Some years ago a colleague of mine from the University of Urbino and I ran an interesting research project about the expected future for small shops.

As a curious consumer, I totally support what that research revealed. In essence, small shops have to evolve in a managerial way. They cannot end up being just a small version of a supermarket or department store.

Not only do they differ in how much space they can use to sell their products, but, in more general terms, they can use a completely different toolkit when dealing with their customers.

Indeed, small shops have to decide their location, their product range (focal issue) and their pricing strategy so as to be perceived by customers as a better choice, not just a fallback compared to bigger retailers.

If we look at aspects such as the wideness of the product range or promotions, small shops cannot actually compete with bigger retailers.

So, how can small retailers compete against larger ones?

First, they can gain value from their close relationship with customers.

It can be quite distressing when you feel like a mere “number” as you go from section to section in a supermarket, isn’t it? You feel like you are in a sort of “assembly line”…

Sure, megastores provide you with a vast number of amenities and services, such as flexibility in terms of opening and closing times, car park areas and so on.

However, is all that enough?

Second, product range (and, as a related aspect, pricing). If a small shop proposes the same product that a big retailer does, it is a foregone conclusion that it will fail. In fact, a bigger retailer can usually rely on better conditions in terms of prices due to its stronger influence over suppliers.

So, for example, I expect my favorite cheese and charcuterie vendor to propose a selection of genuine and top-quality local products, along with a few famous brands (that cannot be missing in his or her product range).

These artisanal products are often marvelous ones, but they are also unknown to the vast majority of consumers. In Italy we have innumerable items like these. They are produced  by small companies which tend to be as skillful at making the product as they are  ineffective at promoting themselves.

When this speciality foods vendor behaves this way, he or she plays his or her original role of “counselor” for the customers, so that they can not only eat well (better) but also enjoy uncommon specialties.

All told, prices do not necessarily have to be the lowest, even if they should be reasonable.

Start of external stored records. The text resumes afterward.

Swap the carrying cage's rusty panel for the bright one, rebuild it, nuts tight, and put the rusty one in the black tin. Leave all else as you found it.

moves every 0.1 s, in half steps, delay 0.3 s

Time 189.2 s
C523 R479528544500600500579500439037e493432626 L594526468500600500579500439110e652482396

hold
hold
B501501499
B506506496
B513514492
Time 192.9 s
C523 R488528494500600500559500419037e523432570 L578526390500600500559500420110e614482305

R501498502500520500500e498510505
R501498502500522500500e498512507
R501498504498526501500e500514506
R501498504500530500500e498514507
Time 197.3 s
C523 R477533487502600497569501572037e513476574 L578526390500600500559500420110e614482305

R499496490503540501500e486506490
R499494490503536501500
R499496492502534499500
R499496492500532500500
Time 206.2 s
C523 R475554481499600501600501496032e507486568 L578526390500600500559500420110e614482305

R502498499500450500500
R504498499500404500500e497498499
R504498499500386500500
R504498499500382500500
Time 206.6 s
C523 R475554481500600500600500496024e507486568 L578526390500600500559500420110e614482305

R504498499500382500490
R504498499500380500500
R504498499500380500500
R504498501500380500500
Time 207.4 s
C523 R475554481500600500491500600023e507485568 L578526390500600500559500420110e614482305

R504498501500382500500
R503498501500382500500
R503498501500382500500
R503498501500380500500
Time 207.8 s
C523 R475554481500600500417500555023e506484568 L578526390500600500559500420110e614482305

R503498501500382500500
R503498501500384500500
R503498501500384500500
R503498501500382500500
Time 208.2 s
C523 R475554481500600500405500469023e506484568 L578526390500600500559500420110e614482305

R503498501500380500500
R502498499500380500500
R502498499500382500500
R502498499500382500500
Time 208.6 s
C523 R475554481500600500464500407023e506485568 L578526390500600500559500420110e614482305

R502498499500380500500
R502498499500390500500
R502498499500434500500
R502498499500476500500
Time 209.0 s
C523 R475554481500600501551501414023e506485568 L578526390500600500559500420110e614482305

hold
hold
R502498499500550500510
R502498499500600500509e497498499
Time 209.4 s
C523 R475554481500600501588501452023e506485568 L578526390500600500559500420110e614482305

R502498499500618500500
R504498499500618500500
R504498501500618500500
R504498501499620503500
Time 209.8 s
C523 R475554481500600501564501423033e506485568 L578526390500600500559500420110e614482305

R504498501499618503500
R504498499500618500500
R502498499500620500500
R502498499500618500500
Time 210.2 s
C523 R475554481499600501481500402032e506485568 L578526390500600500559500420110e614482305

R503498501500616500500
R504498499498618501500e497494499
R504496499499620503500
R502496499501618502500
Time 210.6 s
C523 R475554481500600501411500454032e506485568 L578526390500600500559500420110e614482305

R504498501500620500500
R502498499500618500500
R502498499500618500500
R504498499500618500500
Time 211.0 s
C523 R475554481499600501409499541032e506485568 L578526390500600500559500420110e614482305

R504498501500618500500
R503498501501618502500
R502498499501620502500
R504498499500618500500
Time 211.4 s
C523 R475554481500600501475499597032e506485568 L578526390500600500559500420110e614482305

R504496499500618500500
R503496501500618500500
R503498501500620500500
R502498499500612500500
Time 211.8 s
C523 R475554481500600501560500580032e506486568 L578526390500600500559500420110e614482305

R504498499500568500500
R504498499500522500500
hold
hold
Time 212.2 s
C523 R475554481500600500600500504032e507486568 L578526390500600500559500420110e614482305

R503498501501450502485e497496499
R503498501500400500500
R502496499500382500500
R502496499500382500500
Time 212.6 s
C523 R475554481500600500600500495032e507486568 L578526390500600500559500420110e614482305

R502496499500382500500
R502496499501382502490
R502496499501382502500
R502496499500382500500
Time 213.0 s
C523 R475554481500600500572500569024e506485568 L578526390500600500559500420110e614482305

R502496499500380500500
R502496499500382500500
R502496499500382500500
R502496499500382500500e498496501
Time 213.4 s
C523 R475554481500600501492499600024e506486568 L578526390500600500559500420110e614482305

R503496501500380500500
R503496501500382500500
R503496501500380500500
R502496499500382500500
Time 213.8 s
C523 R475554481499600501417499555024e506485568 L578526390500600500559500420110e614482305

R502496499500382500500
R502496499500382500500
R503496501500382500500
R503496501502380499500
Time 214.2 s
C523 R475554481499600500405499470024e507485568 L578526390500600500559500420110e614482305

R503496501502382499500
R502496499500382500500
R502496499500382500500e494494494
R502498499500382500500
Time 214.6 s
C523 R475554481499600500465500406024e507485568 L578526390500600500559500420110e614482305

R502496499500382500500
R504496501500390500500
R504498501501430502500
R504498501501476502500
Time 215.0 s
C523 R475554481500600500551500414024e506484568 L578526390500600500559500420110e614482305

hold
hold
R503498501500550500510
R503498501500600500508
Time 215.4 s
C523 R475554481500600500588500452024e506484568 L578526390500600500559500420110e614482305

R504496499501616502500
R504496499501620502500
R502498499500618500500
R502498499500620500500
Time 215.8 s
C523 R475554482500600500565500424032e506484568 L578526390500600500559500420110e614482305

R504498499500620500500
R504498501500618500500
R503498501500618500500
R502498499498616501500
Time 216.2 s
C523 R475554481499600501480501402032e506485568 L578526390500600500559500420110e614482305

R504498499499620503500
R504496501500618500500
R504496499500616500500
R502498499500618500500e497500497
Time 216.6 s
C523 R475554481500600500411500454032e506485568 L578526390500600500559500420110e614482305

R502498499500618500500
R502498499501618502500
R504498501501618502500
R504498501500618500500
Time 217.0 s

This way, consumers will no longer focus on brand loyalty, because they will put their attention more on store loyalty.

In order for this to happen, merchants need specific skills, above all in terms of scouting for suppliers and communication.

In fact, without the “support” of well-known brands, consumers need to be guided towards the “right choice”. They need to be persuaded and reassured.

We can now offer some considerations on local markets. Nowadays, they tend to offer only cheap products. However, they could regain a crucial role in contemporary urban retailing systems.

Moreover, there are also many local indoor markets, as in the case of Cagliari (Sardinia). They may also represent tourist attractions.

This is strictly connected to the theme of Town Center Management, that we already discussed.

So, what is next for small retailers?

What’s sure is that they will have to act proactively, by making brave choices.